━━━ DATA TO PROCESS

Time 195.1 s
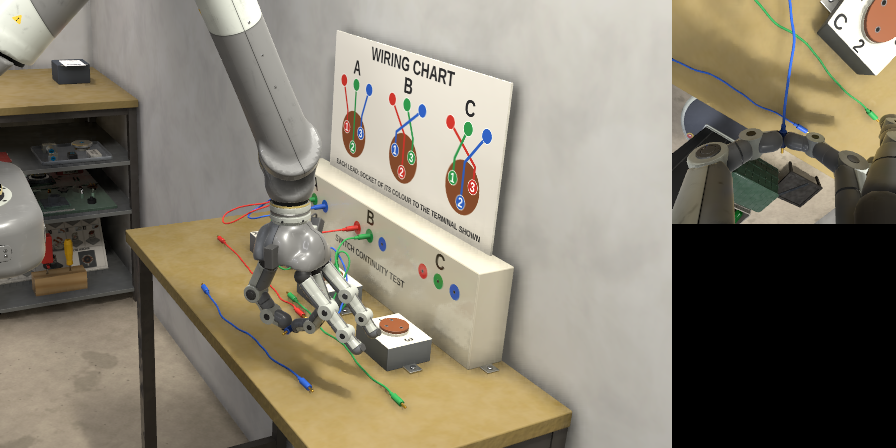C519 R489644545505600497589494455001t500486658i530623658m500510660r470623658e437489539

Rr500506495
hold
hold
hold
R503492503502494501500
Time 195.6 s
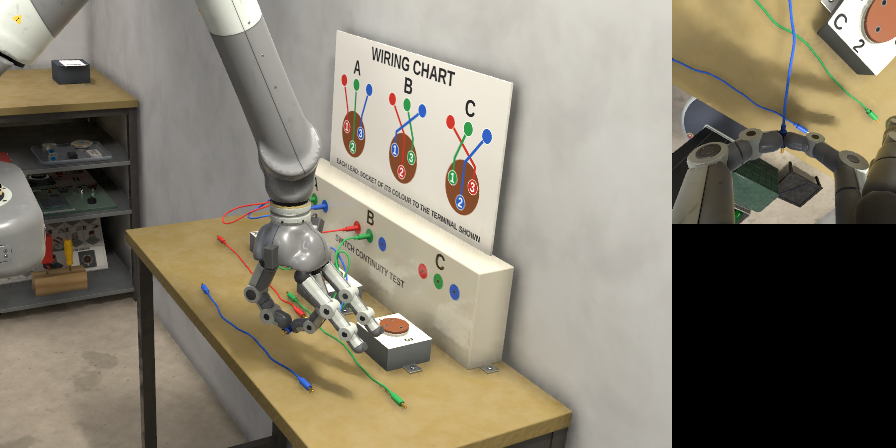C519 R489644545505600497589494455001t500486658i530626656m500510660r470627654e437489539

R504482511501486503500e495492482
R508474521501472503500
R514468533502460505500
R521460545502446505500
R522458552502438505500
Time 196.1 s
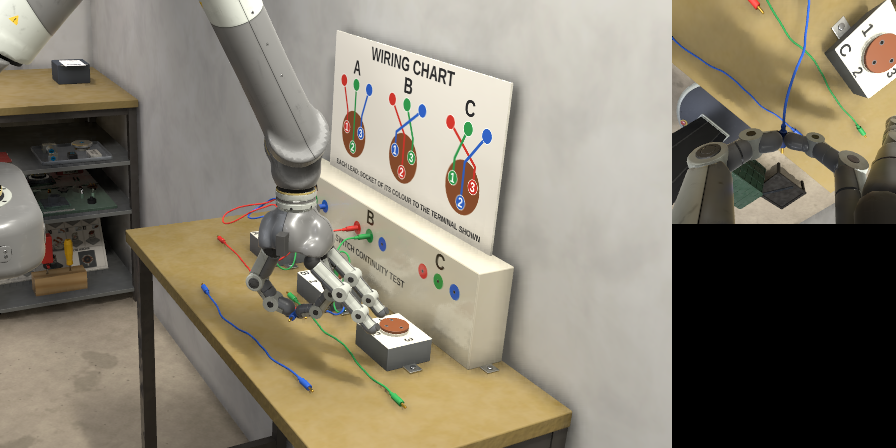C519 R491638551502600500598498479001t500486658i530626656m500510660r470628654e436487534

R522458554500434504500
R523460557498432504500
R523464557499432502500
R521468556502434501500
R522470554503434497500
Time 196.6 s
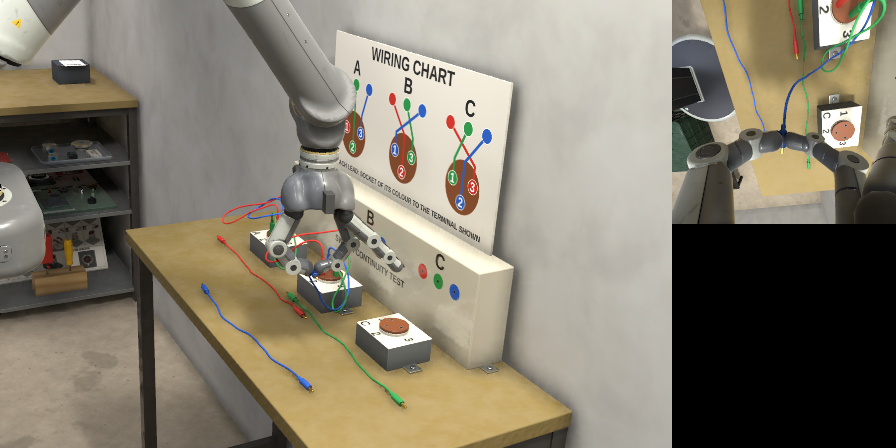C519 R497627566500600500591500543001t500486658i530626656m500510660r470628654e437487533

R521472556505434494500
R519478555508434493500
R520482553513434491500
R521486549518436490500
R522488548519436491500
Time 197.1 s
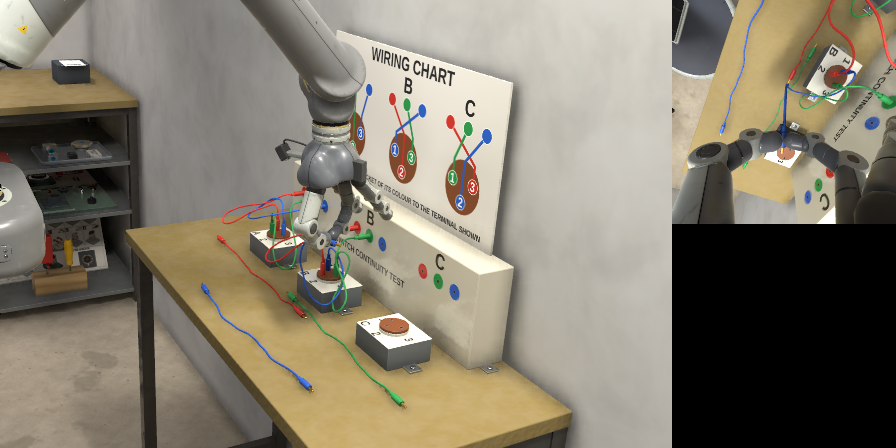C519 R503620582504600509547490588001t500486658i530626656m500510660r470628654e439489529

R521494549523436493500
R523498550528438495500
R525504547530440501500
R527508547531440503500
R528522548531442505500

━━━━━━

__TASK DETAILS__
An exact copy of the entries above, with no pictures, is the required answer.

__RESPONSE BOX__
Time 195.1 s
C519 R489644545505600497589494455001t500486658i530623658m500510660r470623658e437489539

Rr500506495
hold
hold
hold
R503492503502494501500
Time 195.6 s
C519 R489644545505600497589494455001t500486658i530626656m500510660r470627654e437489539

R504482511501486503500e495492482
R508474521501472503500
R514468533502460505500
R521460545502446505500
R522458552502438505500
Time 196.1 s
C519 R491638551502600500598498479001t500486658i530626656m500510660r470628654e436487534

R522458554500434504500
R523460557498432504500
R523464557499432502500
R521468556502434501500
R522470554503434497500
Time 196.6 s
C519 R497627566500600500591500543001t500486658i530626656m500510660r470628654e437487533

R521472556505434494500
R519478555508434493500
R520482553513434491500
R521486549518436490500
R522488548519436491500
Time 197.1 s
C519 R503620582504600509547490588001t500486658i530626656m500510660r470628654e439489529

R521494549523436493500
R523498550528438495500
R525504547530440501500
R527508547531440503500
R528522548531442505500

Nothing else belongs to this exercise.